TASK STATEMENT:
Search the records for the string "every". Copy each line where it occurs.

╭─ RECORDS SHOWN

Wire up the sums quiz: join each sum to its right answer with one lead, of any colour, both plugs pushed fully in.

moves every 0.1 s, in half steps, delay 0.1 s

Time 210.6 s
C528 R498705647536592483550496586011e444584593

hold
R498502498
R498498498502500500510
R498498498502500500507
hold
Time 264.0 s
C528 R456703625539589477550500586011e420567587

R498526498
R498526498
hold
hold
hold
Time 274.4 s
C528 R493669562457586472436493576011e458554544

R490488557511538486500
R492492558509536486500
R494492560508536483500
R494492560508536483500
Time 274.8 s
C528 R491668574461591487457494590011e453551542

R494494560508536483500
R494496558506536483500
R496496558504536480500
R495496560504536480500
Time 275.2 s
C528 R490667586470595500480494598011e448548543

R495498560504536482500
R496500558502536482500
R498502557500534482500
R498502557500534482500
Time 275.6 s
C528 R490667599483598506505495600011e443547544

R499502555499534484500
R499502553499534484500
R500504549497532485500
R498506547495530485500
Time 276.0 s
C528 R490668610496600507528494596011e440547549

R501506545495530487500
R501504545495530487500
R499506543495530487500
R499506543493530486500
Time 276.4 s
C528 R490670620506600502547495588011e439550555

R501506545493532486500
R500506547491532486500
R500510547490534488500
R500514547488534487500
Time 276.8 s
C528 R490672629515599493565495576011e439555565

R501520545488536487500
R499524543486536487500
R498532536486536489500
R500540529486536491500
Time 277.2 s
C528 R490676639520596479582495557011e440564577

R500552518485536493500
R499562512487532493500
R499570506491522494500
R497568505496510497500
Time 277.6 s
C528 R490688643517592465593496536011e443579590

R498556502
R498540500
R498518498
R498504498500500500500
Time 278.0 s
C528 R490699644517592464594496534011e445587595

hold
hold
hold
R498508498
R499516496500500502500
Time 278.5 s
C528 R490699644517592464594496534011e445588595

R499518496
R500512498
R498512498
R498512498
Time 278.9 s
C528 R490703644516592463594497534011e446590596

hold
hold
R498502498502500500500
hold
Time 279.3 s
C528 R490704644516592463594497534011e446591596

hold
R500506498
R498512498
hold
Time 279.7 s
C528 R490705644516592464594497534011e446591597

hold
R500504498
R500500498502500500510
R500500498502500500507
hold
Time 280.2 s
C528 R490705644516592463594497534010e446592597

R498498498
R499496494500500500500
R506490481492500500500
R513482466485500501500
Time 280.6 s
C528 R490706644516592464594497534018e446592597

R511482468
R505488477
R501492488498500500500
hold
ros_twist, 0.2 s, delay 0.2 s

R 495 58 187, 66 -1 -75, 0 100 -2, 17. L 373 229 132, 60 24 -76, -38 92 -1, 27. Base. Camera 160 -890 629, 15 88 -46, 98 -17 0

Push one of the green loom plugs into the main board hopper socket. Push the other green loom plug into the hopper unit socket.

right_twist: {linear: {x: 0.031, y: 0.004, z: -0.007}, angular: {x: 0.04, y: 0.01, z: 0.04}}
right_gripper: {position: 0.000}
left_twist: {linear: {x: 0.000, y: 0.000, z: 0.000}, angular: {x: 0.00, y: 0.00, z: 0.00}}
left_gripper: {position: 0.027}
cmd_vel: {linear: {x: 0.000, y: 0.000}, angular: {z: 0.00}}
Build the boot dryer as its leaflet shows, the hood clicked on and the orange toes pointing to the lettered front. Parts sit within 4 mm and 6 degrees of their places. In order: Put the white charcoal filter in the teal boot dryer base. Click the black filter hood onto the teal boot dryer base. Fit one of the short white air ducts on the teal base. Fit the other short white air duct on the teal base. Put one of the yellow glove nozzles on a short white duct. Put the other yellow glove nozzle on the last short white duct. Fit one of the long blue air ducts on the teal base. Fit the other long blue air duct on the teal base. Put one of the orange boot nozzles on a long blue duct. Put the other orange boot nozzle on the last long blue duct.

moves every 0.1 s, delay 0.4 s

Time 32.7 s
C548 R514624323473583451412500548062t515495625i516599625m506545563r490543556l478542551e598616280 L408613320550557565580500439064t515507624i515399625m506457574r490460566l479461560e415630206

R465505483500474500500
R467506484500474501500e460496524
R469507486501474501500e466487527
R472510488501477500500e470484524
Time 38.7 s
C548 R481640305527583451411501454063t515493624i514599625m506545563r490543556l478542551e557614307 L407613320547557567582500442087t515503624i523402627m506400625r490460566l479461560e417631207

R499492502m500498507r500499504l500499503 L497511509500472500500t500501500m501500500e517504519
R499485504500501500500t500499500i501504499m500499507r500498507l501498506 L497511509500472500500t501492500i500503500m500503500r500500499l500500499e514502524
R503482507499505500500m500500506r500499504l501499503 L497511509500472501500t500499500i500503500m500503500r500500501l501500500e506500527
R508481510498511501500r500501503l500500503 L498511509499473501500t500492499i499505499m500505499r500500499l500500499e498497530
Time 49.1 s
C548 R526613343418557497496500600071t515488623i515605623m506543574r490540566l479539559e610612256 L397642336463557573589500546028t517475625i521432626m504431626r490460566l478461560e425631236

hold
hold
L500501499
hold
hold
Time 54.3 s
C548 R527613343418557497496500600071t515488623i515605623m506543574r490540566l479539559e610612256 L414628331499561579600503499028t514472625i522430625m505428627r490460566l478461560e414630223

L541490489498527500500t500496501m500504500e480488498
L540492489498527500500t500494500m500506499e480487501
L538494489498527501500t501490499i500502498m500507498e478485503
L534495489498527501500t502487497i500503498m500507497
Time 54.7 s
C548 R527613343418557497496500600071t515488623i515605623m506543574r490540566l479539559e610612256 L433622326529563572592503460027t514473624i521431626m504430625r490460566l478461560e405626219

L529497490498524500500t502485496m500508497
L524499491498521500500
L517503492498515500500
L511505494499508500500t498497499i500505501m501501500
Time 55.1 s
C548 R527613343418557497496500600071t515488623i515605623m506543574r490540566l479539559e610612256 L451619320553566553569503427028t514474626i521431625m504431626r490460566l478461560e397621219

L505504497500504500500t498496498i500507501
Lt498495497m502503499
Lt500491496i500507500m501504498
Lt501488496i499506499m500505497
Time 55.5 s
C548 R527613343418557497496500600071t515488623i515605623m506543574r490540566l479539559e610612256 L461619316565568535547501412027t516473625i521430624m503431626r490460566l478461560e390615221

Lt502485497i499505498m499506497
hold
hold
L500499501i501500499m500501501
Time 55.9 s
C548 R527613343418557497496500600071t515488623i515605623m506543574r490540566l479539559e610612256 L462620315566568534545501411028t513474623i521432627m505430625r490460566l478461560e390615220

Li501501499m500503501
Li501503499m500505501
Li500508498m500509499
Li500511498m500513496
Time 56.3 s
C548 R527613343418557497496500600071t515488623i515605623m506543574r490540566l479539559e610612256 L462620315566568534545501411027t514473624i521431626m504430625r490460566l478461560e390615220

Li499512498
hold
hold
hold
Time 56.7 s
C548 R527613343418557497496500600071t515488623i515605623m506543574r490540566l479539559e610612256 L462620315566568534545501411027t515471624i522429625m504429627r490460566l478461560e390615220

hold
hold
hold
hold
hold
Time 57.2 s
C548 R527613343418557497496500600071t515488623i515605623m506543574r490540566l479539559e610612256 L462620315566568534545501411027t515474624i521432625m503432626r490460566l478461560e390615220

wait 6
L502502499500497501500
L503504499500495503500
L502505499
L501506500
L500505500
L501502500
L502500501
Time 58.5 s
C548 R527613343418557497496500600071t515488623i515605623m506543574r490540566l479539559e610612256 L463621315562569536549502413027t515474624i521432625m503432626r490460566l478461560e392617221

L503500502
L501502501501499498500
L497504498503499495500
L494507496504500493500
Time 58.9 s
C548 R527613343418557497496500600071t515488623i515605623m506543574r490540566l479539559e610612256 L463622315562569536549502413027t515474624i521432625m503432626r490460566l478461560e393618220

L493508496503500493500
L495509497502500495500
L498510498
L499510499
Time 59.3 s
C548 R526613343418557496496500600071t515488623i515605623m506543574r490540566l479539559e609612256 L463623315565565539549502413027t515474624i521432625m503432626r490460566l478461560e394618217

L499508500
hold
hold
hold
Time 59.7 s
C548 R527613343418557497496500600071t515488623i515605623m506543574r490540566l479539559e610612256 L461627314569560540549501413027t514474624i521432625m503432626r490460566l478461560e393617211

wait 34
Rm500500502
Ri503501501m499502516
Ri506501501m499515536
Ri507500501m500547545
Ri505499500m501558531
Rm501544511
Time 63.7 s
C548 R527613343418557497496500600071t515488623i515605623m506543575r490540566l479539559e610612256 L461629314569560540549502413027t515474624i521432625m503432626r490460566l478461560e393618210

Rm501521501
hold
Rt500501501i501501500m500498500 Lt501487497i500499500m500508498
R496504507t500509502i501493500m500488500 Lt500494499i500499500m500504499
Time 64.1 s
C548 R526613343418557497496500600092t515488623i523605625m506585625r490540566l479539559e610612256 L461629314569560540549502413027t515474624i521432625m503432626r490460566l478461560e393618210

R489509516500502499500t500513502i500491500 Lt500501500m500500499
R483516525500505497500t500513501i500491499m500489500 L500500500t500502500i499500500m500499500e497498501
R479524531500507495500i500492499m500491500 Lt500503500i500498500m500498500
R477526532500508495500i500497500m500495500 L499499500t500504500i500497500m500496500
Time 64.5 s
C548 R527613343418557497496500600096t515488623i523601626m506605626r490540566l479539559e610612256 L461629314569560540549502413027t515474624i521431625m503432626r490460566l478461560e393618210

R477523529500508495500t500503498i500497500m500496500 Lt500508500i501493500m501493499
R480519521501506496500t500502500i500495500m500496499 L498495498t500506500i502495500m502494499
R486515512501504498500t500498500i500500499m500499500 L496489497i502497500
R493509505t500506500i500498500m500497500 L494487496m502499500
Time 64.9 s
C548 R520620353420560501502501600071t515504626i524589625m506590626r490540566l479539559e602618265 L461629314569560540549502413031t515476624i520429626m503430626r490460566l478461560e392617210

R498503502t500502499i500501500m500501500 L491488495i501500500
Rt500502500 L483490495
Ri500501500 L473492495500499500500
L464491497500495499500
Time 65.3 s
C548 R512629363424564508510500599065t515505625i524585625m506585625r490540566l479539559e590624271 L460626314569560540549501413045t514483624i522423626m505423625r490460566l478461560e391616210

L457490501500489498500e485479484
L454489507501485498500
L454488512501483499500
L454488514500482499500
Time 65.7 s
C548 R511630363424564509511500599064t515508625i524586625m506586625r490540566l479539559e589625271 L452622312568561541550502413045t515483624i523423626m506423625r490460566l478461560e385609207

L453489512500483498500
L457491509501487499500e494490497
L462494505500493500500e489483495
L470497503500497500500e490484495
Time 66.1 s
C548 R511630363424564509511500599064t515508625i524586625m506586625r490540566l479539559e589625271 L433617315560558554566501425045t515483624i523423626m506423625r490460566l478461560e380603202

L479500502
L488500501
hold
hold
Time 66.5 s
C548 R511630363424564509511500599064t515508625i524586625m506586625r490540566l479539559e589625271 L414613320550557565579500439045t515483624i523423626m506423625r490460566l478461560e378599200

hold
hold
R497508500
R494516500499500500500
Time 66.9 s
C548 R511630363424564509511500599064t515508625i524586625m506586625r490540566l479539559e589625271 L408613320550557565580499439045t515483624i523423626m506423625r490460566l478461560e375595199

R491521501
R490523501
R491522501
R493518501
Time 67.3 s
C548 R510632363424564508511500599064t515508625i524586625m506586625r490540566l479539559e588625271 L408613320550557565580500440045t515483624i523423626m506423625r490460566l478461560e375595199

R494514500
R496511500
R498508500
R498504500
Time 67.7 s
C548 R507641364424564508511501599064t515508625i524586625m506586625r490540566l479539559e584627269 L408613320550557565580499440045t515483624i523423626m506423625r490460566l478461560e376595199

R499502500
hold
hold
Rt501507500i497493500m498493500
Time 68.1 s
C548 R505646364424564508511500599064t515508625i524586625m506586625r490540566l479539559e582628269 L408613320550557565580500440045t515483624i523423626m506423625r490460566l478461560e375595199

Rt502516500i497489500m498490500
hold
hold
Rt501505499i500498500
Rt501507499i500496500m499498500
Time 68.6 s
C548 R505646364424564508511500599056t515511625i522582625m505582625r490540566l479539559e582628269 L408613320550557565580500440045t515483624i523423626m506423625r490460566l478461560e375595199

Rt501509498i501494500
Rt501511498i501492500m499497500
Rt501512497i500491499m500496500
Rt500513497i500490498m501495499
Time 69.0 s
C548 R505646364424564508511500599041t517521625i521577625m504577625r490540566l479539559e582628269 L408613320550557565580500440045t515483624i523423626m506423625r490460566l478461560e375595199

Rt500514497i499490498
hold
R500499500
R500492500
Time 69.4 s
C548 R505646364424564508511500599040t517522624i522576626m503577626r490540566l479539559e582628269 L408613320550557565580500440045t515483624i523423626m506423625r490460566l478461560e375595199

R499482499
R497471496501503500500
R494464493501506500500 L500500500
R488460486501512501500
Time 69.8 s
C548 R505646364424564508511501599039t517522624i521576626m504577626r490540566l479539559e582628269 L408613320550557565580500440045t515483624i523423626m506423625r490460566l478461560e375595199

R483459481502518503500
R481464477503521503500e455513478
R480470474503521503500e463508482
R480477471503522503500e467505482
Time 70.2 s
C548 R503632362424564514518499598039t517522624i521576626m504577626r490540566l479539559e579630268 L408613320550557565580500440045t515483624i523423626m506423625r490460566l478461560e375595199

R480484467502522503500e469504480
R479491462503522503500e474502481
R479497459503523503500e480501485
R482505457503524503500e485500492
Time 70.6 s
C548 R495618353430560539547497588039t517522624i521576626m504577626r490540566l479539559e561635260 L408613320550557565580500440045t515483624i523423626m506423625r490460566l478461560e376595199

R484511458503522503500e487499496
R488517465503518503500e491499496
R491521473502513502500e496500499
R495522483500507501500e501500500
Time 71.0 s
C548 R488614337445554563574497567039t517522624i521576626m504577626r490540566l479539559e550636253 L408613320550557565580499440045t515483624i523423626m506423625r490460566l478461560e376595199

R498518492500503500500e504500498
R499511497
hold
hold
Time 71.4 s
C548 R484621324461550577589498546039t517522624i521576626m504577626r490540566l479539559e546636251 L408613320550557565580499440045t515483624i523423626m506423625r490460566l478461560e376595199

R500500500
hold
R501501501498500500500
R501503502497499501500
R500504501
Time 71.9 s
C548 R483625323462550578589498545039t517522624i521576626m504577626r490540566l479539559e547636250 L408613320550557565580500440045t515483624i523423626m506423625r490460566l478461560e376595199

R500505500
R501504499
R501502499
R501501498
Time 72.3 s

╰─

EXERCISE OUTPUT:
moves every 0.1 s, in half steps, delay 0.1 s
moves every 0.1 s, delay 0.4 s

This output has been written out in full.